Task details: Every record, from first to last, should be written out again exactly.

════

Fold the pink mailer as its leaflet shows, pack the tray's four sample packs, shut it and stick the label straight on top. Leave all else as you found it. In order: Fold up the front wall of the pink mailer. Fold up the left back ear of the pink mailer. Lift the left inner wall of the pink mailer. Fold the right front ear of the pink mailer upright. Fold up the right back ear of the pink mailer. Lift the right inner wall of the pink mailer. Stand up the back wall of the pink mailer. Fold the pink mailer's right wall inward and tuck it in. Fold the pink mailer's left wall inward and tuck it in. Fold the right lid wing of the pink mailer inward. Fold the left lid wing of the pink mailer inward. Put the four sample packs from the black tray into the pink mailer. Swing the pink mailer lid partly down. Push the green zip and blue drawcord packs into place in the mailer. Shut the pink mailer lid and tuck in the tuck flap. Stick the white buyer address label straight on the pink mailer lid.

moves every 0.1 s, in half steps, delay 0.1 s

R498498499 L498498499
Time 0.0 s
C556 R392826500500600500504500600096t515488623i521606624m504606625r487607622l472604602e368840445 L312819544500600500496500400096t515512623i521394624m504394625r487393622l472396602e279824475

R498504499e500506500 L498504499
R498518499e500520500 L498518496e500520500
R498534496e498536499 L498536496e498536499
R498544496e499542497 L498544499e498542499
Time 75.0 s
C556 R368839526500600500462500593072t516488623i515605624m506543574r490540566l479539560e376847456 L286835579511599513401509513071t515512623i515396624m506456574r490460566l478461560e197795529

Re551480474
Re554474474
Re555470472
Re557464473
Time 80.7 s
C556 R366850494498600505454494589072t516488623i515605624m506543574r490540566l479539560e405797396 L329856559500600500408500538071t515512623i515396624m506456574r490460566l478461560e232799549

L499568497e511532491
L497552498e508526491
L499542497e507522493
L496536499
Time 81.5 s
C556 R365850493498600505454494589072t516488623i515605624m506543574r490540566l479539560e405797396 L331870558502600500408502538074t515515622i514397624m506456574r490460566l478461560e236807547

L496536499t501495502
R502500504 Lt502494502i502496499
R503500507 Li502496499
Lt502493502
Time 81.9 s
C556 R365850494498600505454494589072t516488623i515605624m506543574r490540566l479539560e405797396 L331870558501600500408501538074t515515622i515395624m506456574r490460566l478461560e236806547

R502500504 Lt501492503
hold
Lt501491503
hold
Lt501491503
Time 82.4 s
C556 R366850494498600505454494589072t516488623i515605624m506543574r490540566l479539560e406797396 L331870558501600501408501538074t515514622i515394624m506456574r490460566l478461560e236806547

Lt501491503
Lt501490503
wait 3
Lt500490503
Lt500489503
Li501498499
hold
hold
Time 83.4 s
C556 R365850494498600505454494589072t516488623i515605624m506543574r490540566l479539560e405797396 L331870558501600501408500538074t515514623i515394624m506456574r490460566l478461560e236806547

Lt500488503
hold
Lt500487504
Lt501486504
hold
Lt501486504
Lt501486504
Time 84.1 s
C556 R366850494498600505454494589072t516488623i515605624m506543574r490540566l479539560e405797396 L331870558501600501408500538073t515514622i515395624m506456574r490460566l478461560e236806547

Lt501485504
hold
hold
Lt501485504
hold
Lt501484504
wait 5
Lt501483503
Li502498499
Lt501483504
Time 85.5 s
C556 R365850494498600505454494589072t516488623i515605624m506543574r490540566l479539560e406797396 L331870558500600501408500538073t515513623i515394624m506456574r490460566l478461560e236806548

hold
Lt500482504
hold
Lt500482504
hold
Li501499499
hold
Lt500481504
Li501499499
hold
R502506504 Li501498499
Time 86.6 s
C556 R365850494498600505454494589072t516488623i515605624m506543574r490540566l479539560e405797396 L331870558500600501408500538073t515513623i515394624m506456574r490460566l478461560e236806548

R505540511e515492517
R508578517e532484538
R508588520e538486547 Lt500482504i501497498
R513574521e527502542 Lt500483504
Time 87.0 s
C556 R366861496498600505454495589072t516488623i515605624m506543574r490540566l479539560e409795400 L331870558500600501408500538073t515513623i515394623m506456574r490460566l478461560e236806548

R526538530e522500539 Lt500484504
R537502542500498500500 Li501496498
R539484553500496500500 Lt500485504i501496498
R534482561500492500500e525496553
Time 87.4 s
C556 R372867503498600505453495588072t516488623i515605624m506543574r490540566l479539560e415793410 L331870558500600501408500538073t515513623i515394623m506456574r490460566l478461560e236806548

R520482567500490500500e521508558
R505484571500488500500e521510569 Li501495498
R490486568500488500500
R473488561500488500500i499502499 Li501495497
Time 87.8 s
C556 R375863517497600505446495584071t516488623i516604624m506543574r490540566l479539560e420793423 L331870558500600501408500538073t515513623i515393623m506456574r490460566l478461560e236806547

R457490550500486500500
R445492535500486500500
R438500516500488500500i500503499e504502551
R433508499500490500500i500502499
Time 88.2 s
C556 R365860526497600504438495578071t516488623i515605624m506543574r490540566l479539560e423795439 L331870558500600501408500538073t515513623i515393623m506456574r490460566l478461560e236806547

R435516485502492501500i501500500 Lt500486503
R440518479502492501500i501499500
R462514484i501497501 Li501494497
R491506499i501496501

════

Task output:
Fold the pink mailer as its leaflet shows, pack the tray's four sample packs, shut it and stick the label straight on top. Leave all else as you found it. In order: Fold up the front wall of the pink mailer. Fold up the left back ear of the pink mailer. Lift the left inner wall of the pink mailer. Fold the right front ear of the pink mailer upright. Fold up the right back ear of the pink mailer. Lift the right inner wall of the pink mailer. Stand up the back wall of the pink mailer. Fold the pink mailer's right wall inward and tuck it in. Fold the pink mailer's left wall inward and tuck it in. Fold the right lid wing of the pink mailer inward. Fold the left lid wing of the pink mailer inward. Put the four sample packs from the black tray into the pink mailer. Swing the pink mailer lid partly down. Push the green zip and blue drawcord packs into place in the mailer. Shut the pink mailer lid and tuck in the tuck flap. Stick the white buyer address label straight on the pink mailer lid.

moves every 0.1 s, in half steps, delay 0.1 s

R498498499 L498498499
Time 0.0 s
C556 R392826500500600500504500600096t515488623i521606624m504606625r487607622l472604602e368840445 L312819544500600500496500400096t515512623i521394624m504394625r487393622l472396602e279824475

R498504499e500506500 L498504499
R498518499e500520500 L498518496e500520500
R498534496e498536499 L498536496e498536499
R498544496e499542497 L498544499e498542499
Time 75.0 s
C556 R368839526500600500462500593072t516488623i515605624m506543574r490540566l479539560e376847456 L286835579511599513401509513071t515512623i515396624m506456574r490460566l478461560e197795529

Re551480474
Re554474474
Re555470472
Re557464473
Time 80.7 s
C556 R366850494498600505454494589072t516488623i515605624m506543574r490540566l479539560e405797396 L329856559500600500408500538071t515512623i515396624m506456574r490460566l478461560e232799549

L499568497e511532491
L497552498e508526491
L499542497e507522493
L496536499
Time 81.5 s
C556 R365850493498600505454494589072t516488623i515605624m506543574r490540566l479539560e405797396 L331870558502600500408502538074t515515622i514397624m506456574r490460566l478461560e236807547

L496536499t501495502
R502500504 Lt502494502i502496499
R503500507 Li502496499
Lt502493502
Time 81.9 s
C556 R365850494498600505454494589072t516488623i515605624m506543574r490540566l479539560e405797396 L331870558501600500408501538074t515515622i515395624m506456574r490460566l478461560e236806547

R502500504 Lt501492503
hold
Lt501491503
hold
Lt501491503
Time 82.4 s
C556 R366850494498600505454494589072t516488623i515605624m506543574r490540566l479539560e406797396 L331870558501600501408501538074t515514622i515394624m506456574r490460566l478461560e236806547

Lt501491503
Lt501490503
wait 3
Lt500490503
Lt500489503
Li501498499
hold
hold
Time 83.4 s
C556 R365850494498600505454494589072t516488623i515605624m506543574r490540566l479539560e405797396 L331870558501600501408500538074t515514623i515394624m506456574r490460566l478461560e236806547

Lt500488503
hold
Lt500487504
Lt501486504
hold
Lt501486504
Lt501486504
Time 84.1 s
C556 R366850494498600505454494589072t516488623i515605624m506543574r490540566l479539560e405797396 L331870558501600501408500538073t515514622i515395624m506456574r490460566l478461560e236806547

Lt501485504
hold
hold
Lt501485504
hold
Lt501484504
wait 5
Lt501483503
Li502498499
Lt501483504
Time 85.5 s
C556 R365850494498600505454494589072t516488623i515605624m506543574r490540566l479539560e406797396 L331870558500600501408500538073t515513623i515394624m506456574r490460566l478461560e236806548

hold
Lt500482504
hold
Lt500482504
hold
Li501499499
hold
Lt500481504
Li501499499
hold
R502506504 Li501498499
Time 86.6 s
C556 R365850494498600505454494589072t516488623i515605624m506543574r490540566l479539560e405797396 L331870558500600501408500538073t515513623i515394624m506456574r490460566l478461560e236806548

R505540511e515492517
R508578517e532484538
R508588520e538486547 Lt500482504i501497498
R513574521e527502542 Lt500483504
Time 87.0 s
C556 R366861496498600505454495589072t516488623i515605624m506543574r490540566l479539560e409795400 L331870558500600501408500538073t515513623i515394623m506456574r490460566l478461560e236806548

R526538530e522500539 Lt500484504
R537502542500498500500 Li501496498
R539484553500496500500 Lt500485504i501496498
R534482561500492500500e525496553
Time 87.4 s
C556 R372867503498600505453495588072t516488623i515605624m506543574r490540566l479539560e415793410 L331870558500600501408500538073t515513623i515394623m506456574r490460566l478461560e236806548

R520482567500490500500e521508558
R505484571500488500500e521510569 Li501495498
R490486568500488500500
R473488561500488500500i499502499 Li501495497
Time 87.8 s
C556 R375863517497600505446495584071t516488623i516604624m506543574r490540566l479539560e420793423 L331870558500600501408500538073t515513623i515393623m506456574r490460566l478461560e236806547

R457490550500486500500
R445492535500486500500
R438500516500488500500i500503499e504502551
R433508499500490500500i500502499
Time 88.2 s
C556 R365860526497600504438495578071t516488623i515605624m506543574r490540566l479539560e423795439 L331870558500600501408500538073t515513623i515393623m506456574r490460566l478461560e236806547

R435516485502492501500i501500500 Lt500486503
R440518479502492501500i501499500
R462514484i501497501 Li501494497
R491506499i501496501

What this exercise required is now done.